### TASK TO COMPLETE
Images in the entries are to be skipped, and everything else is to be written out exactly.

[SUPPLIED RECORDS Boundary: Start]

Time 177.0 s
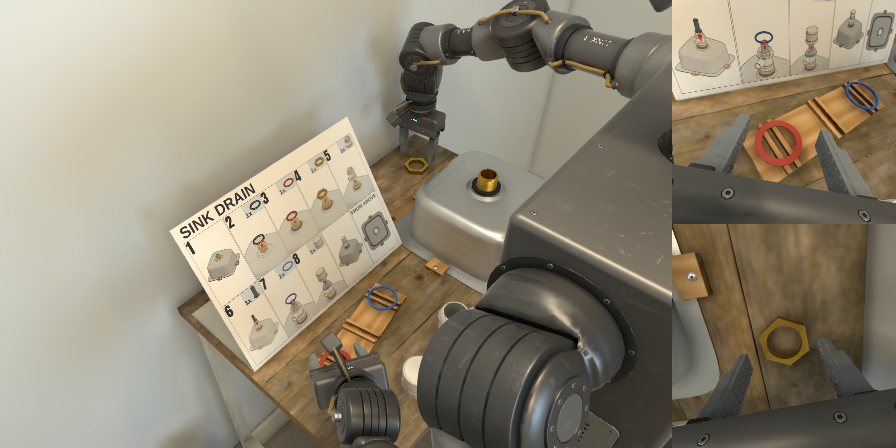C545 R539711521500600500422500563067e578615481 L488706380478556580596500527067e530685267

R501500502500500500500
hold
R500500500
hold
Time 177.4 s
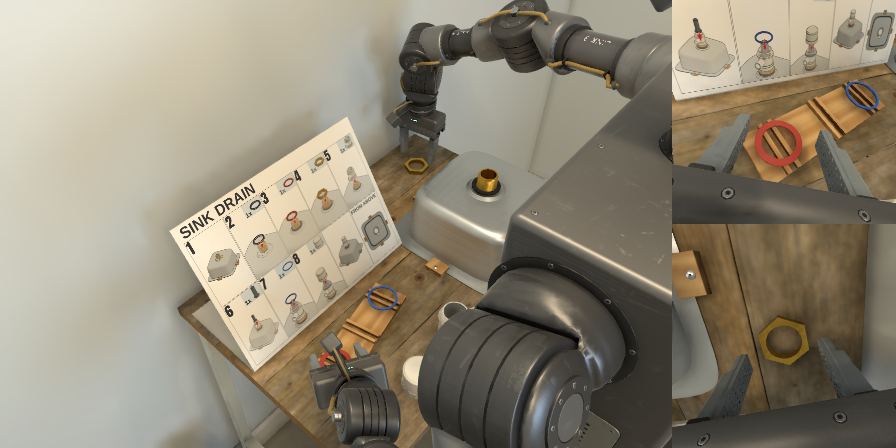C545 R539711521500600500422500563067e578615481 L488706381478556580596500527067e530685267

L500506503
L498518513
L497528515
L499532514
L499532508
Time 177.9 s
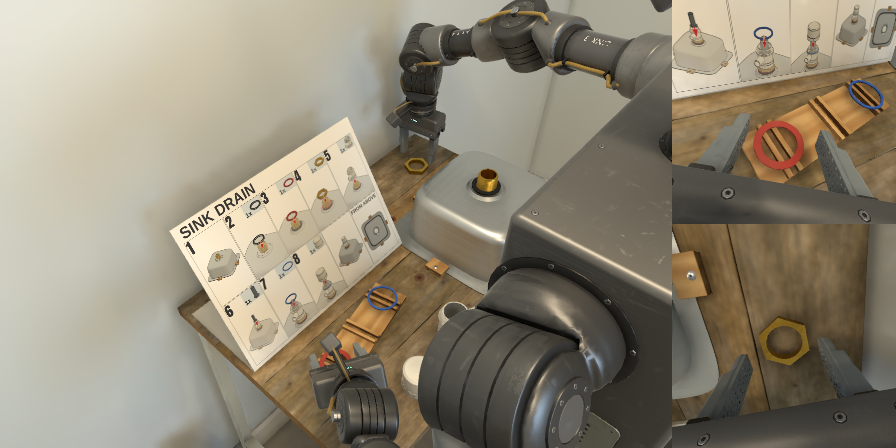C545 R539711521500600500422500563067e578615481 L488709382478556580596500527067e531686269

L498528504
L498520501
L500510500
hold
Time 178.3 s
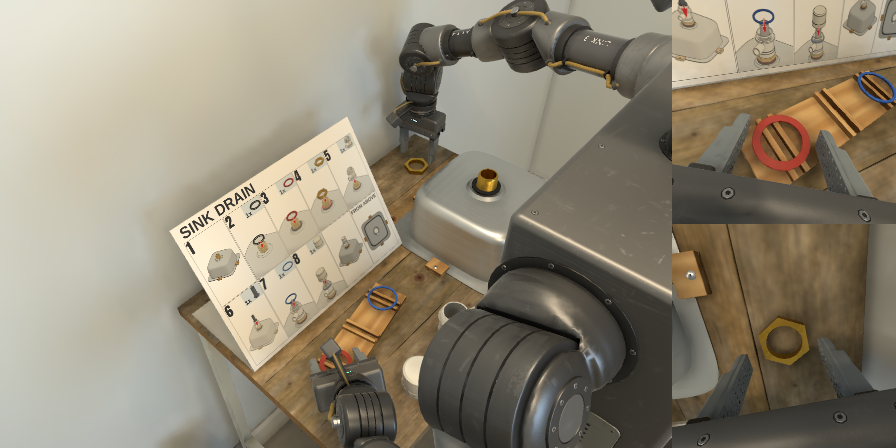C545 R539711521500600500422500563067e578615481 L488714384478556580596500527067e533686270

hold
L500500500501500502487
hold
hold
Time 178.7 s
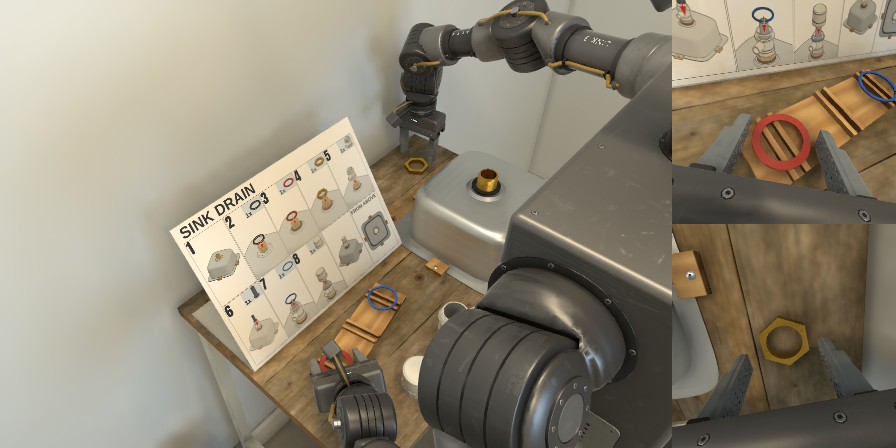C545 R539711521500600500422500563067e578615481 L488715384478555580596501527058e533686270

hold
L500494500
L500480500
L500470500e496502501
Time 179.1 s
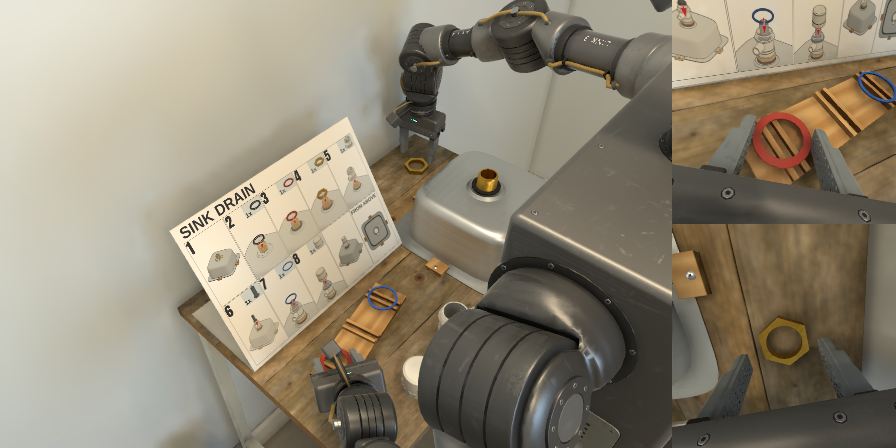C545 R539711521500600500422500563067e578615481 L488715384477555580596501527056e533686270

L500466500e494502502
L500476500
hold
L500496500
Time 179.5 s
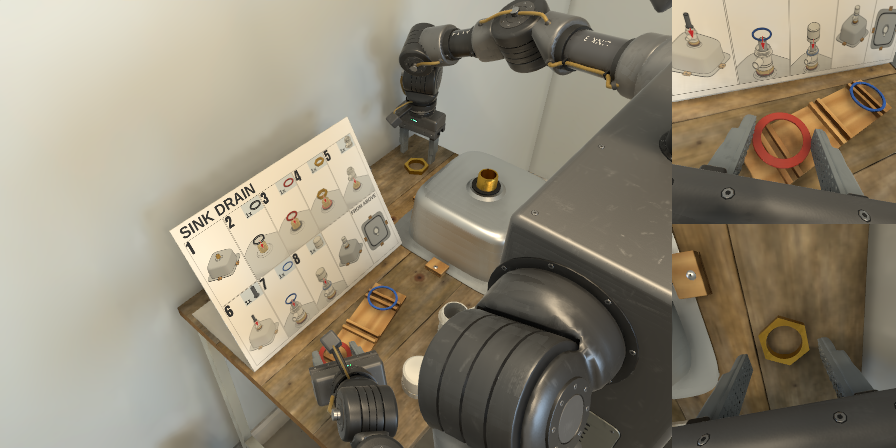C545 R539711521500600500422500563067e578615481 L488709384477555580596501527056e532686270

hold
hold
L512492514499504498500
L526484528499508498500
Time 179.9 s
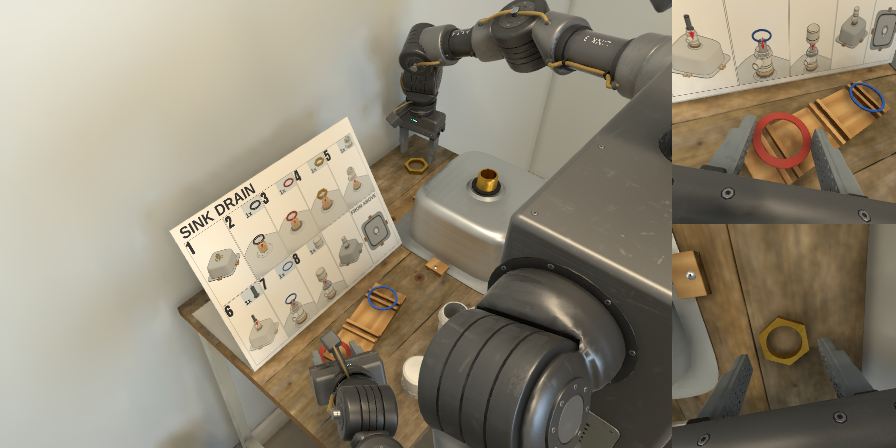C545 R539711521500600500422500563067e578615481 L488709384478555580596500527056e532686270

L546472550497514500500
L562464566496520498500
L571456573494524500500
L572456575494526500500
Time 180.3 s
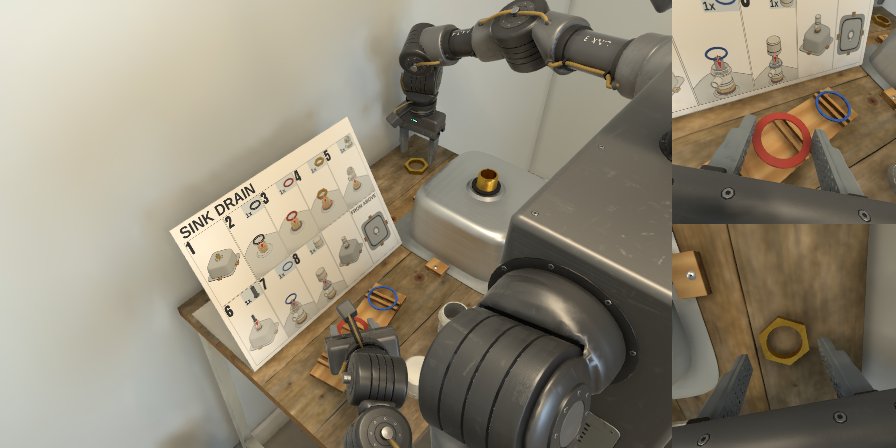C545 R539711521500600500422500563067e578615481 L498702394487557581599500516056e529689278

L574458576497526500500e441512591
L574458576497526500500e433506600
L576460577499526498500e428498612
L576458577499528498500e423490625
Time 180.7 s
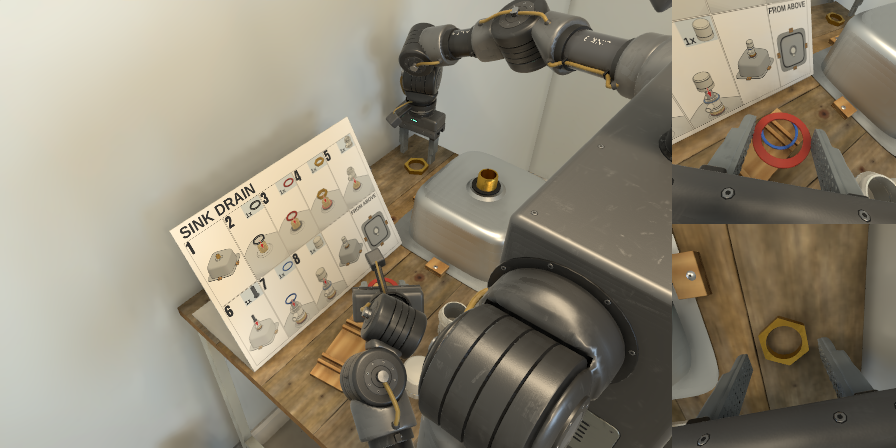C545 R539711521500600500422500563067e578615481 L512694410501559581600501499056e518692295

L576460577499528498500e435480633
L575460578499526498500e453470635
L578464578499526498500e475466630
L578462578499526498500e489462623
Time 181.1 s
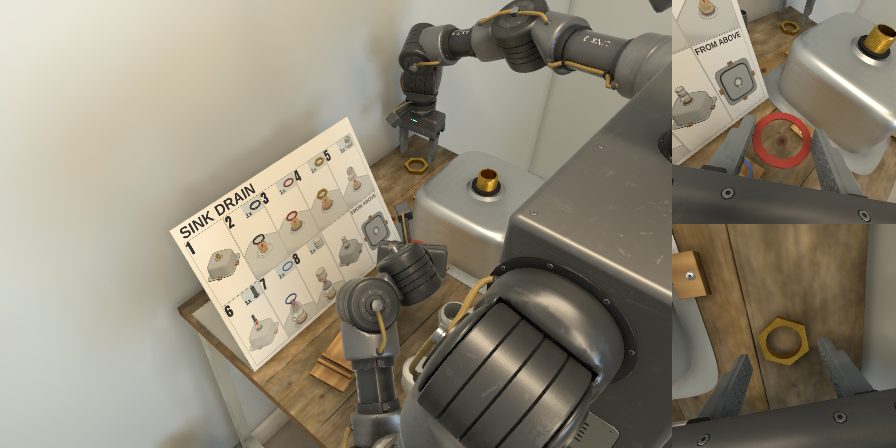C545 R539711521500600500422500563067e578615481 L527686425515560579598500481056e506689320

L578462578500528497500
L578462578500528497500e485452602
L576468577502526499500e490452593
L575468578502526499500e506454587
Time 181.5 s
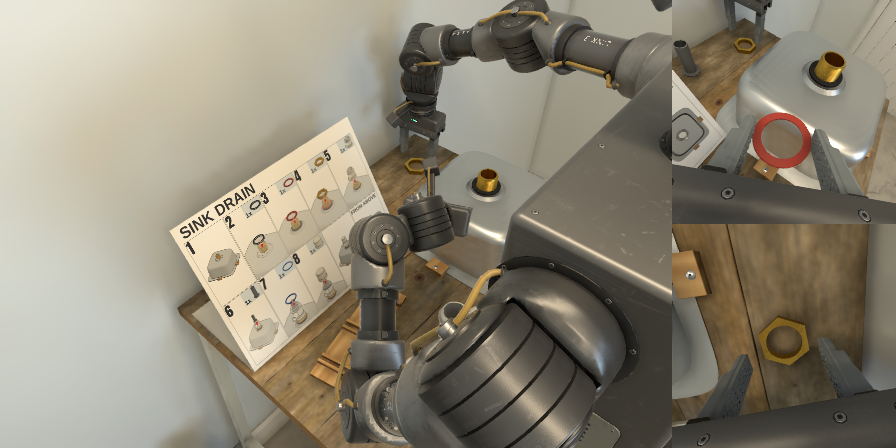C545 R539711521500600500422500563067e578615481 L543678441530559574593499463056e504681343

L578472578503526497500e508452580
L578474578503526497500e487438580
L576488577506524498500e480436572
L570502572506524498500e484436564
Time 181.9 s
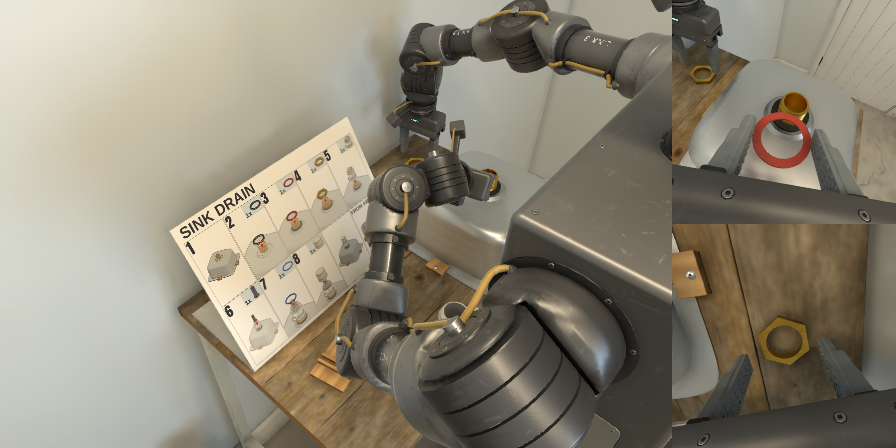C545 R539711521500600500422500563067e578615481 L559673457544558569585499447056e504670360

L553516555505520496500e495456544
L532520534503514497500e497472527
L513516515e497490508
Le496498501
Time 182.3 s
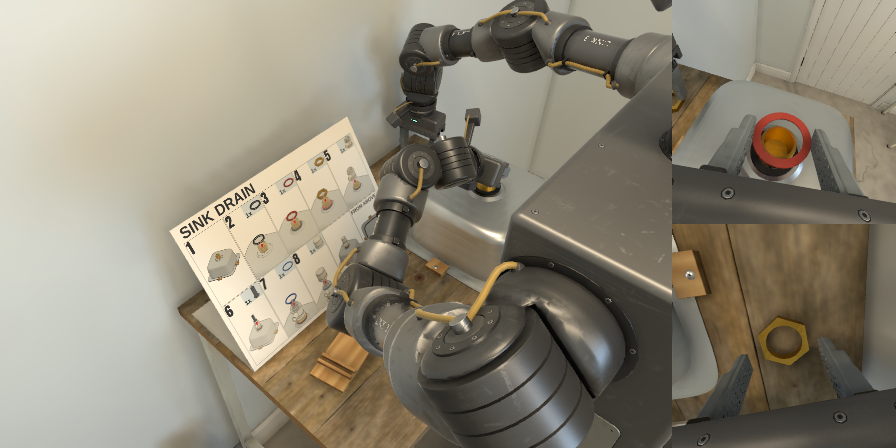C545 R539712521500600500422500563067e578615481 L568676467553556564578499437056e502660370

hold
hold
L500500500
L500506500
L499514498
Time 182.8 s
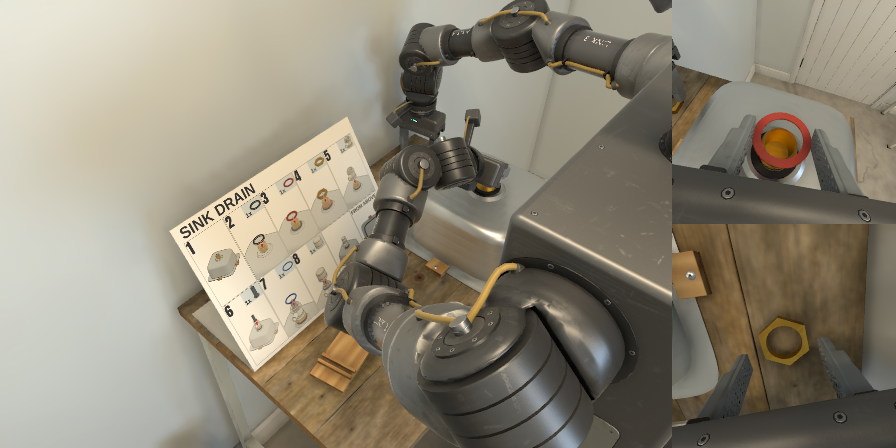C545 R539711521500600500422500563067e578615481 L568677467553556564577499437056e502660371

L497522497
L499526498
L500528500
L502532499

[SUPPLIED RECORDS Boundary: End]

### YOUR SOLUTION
Time 177.0 s
C545 R539711521500600500422500563067e578615481 L488706380478556580596500527067e530685267

R501500502500500500500
hold
R500500500
hold
Time 177.4 s
C545 R539711521500600500422500563067e578615481 L488706381478556580596500527067e530685267

L500506503
L498518513
L497528515
L499532514
L499532508
Time 177.9 s
C545 R539711521500600500422500563067e578615481 L488709382478556580596500527067e531686269

L498528504
L498520501
L500510500
hold
Time 178.3 s
C545 R539711521500600500422500563067e578615481 L488714384478556580596500527067e533686270

hold
L500500500501500502487
hold
hold
Time 178.7 s
C545 R539711521500600500422500563067e578615481 L488715384478555580596501527058e533686270

hold
L500494500
L500480500
L500470500e496502501
Time 179.1 s
C545 R539711521500600500422500563067e578615481 L488715384477555580596501527056e533686270

L500466500e494502502
L500476500
hold
L500496500
Time 179.5 s
C545 R539711521500600500422500563067e578615481 L488709384477555580596501527056e532686270

hold
hold
L512492514499504498500
L526484528499508498500
Time 179.9 s
C545 R539711521500600500422500563067e578615481 L488709384478555580596500527056e532686270

L546472550497514500500
L562464566496520498500
L571456573494524500500
L572456575494526500500
Time 180.3 s
C545 R539711521500600500422500563067e578615481 L498702394487557581599500516056e529689278

L574458576497526500500e441512591
L574458576497526500500e433506600
L576460577499526498500e428498612
L576458577499528498500e423490625
Time 180.7 s
C545 R539711521500600500422500563067e578615481 L512694410501559581600501499056e518692295

L576460577499528498500e435480633
L575460578499526498500e453470635
L578464578499526498500e475466630
L578462578499526498500e489462623
Time 181.1 s
C545 R539711521500600500422500563067e578615481 L527686425515560579598500481056e506689320

L578462578500528497500
L578462578500528497500e485452602
L576468577502526499500e490452593
L575468578502526499500e506454587
Time 181.5 s
C545 R539711521500600500422500563067e578615481 L543678441530559574593499463056e504681343

L578472578503526497500e508452580
L578474578503526497500e487438580
L576488577506524498500e480436572
L570502572506524498500e484436564
Time 181.9 s
C545 R539711521500600500422500563067e578615481 L559673457544558569585499447056e504670360

L553516555505520496500e495456544
L532520534503514497500e497472527
L513516515e497490508
Le496498501
Time 182.3 s
C545 R539712521500600500422500563067e578615481 L568676467553556564578499437056e502660370

hold
hold
L500500500
L500506500
L499514498
Time 182.8 s
C545 R539711521500600500422500563067e578615481 L568677467553556564577499437056e502660371

L497522497
L499526498
L500528500
L502532499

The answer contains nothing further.